If this was not such a serious time, I would be laughing out loud at the predictions that are streaming in about the impact of the pandemic on the world economy in general and on the investment markets in particular. The granddaddy of this was (obviously) Goldman Sachs which said around the 15th of February that the impact of the disease on global growth will only be a 'modest hit to annual-average global GDP' of 0.1% to 0.2%. They also said that unless there was a significant change in the circumstances, the impact of the virus would be limited to companies that are most exposed to China. Of course, once you buy a put option on your predictions by saying 'unless there is a significant change of circumstances' you are home clear. You can say anything and if you are challenged you can always say the circumstances changed.
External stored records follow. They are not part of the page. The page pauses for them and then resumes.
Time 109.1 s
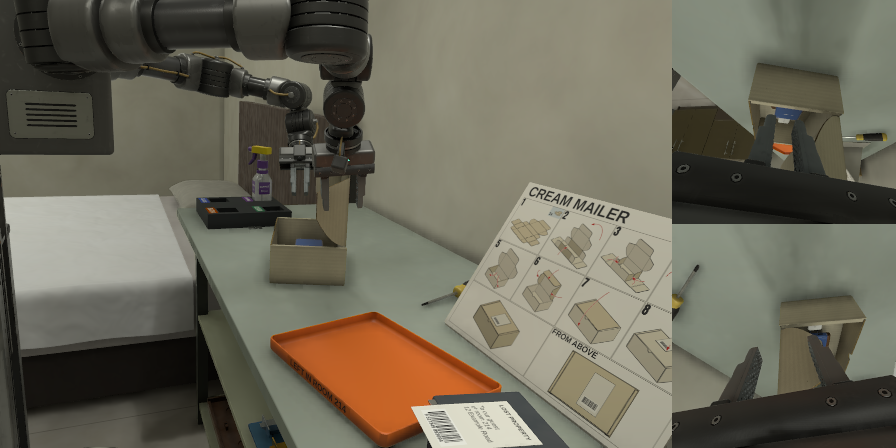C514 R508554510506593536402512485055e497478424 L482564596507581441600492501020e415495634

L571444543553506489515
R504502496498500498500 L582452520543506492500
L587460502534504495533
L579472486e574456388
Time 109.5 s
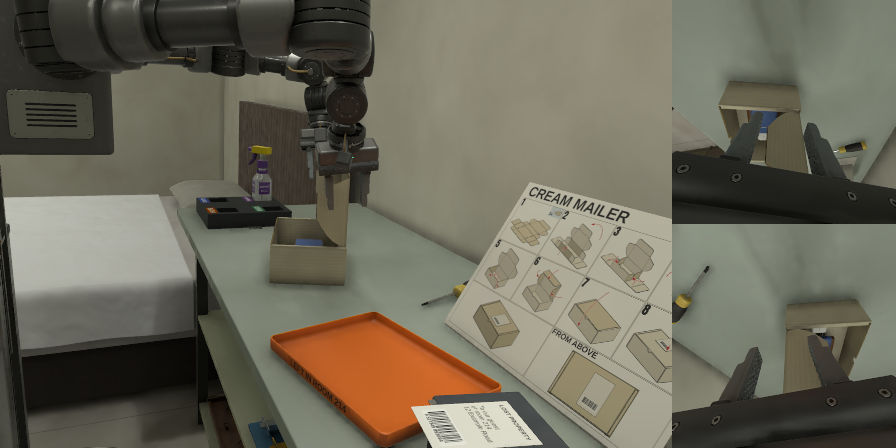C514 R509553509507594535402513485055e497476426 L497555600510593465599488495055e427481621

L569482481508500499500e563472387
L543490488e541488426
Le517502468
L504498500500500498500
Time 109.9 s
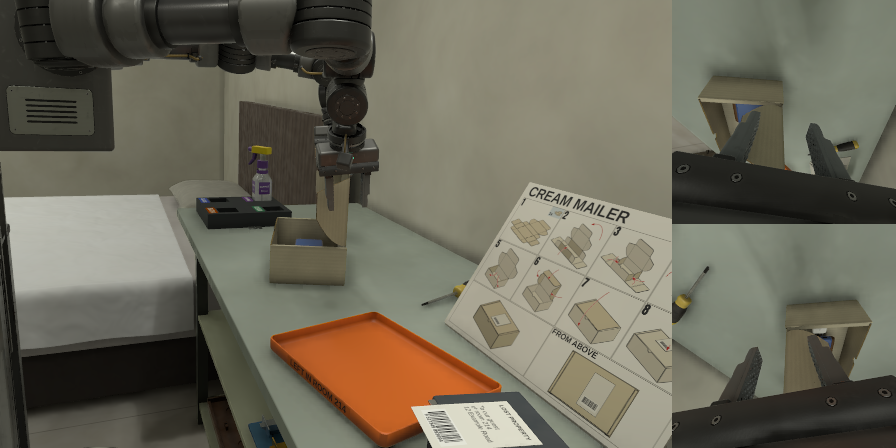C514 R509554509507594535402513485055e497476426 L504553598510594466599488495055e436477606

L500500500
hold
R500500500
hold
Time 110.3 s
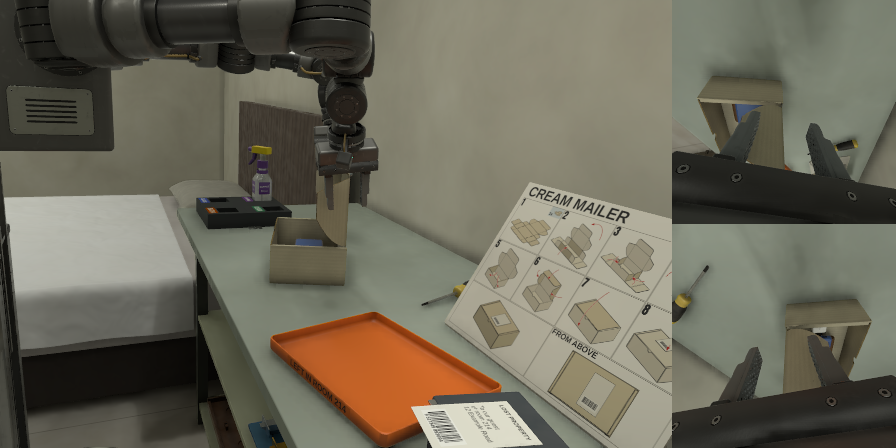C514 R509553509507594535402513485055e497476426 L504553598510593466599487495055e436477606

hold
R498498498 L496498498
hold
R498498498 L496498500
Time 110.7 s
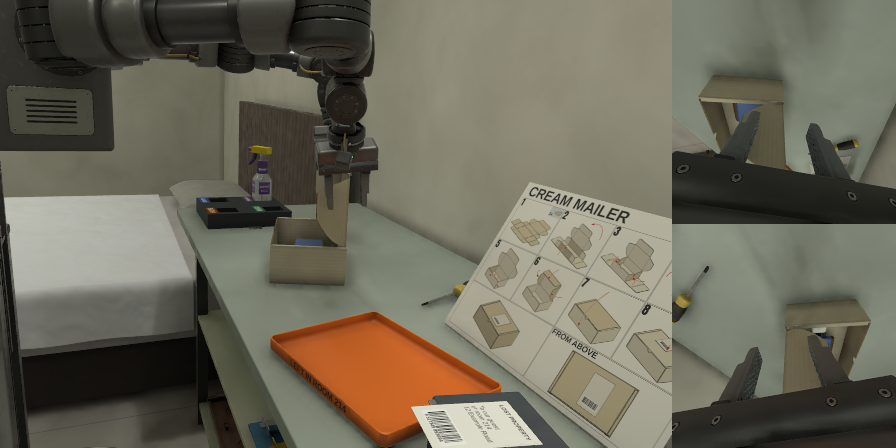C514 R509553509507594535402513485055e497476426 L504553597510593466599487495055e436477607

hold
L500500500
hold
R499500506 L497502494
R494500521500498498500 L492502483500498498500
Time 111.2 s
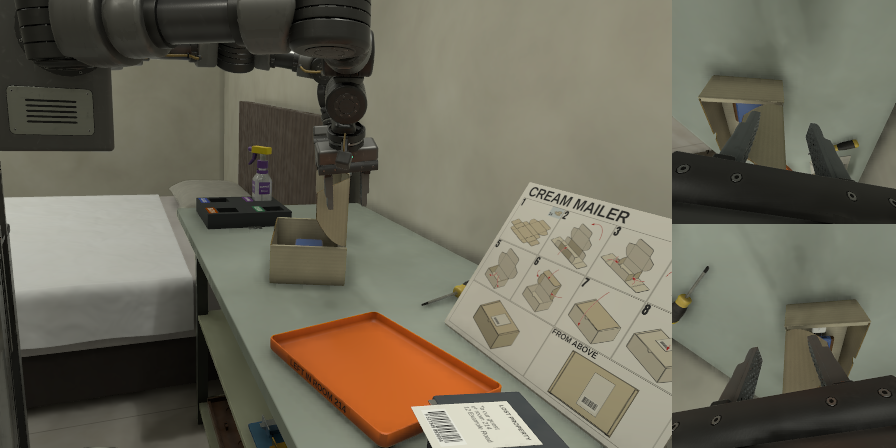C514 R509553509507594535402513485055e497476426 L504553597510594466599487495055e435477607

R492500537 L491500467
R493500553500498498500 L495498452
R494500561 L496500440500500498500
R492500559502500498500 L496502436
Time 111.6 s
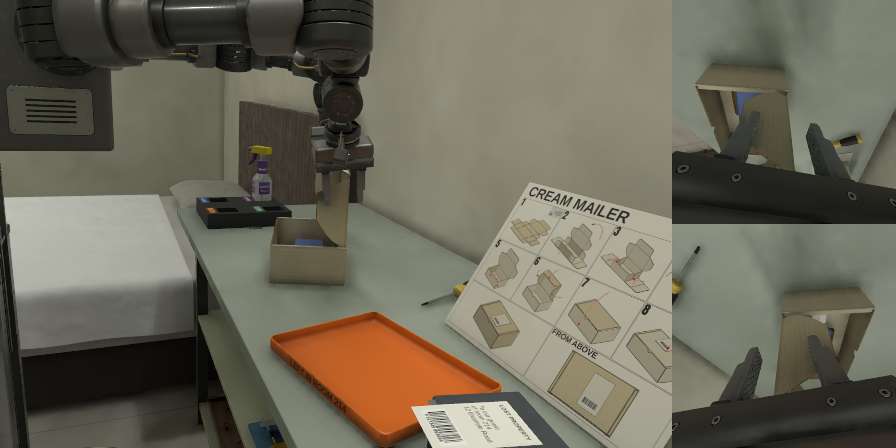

Nowadays, there is a new wave of analysts looking at clues in past market crashes for whether we are done with the worst part of the crash or whether we are still some way from that. The weirdest of all are the ones who base entire reports on things like 'When a bear market has fallen 25 per cent from the peak, it's near the bottom and the time to start buying.' People are writing such things and based on the traffic on social media, other people are believing it. What is the basis of this belief? Just an average of the past, I guess. However, there is no reference to the real world here. No connection with what is the root cause of the bear market. The harsh reality today is that there's no commonality between what happened in 1989, 1993, 2001 and 2008. Each was a different story. You can calculate the averages, but averages are a poor tool for such times.

Anyway, this whole 25 per cent story smacks of technical analysis mumbo jumbo which is meaningless garbage even in the best of times. There is also more fundamentally oriented estimation going on. One is the ratio of total market capitalisation to GDP. The theory is that once the ratio is below its own long term average, then the markets are cheap enough to buy. Obviously, India (and my guess is that every market in the world) is now well below this threshold. Does this mean anything?

The thing to understand here is that almost every indicator like this is based on the caveat 'all other things being equal.' The GDP measure itself is an estimate based on the same caveat. All these indicators are based on the implicit principle that there is no big inflexion point in the past or the future. That's not a reasonable assumption to make at this point. We may be facing a very large inflexion point. Or possibly, the inflexion point may be that the upheaval will prove to be smaller than we are expecting. Or even it will be very different, so different that none of these predictions (because that's what they are) have any meaning.

If there is one thing that I have observed in various crises is that in the heat of the moment, people tend to make predictions by just extending the past. We've seen this over the last few weeks about the disease itself. Back in mid-February, there were predictions that China would have more than 5 crore cases by now. Just a month ago, there was someone who was hoisted up as an expert by many TV channels here who predicted about 30-40 crore cases in India by May.

These predictions were straight-line extensions of the trend at that moment. They were implicitly based on the assumption that no one would do anything to change the trend. Something similar is going on about business and economy predictions. At this point, the biggest unknown is not the economic impact but what governments and businesses will do as a counteraction.

Eventually, the mitigation efforts will be the most important factor in the economic impact, just as they have been for the health impact of the virus. Therefore, one should be highly sceptical of any attempt to put numbers to what is coming in the months and years ahead.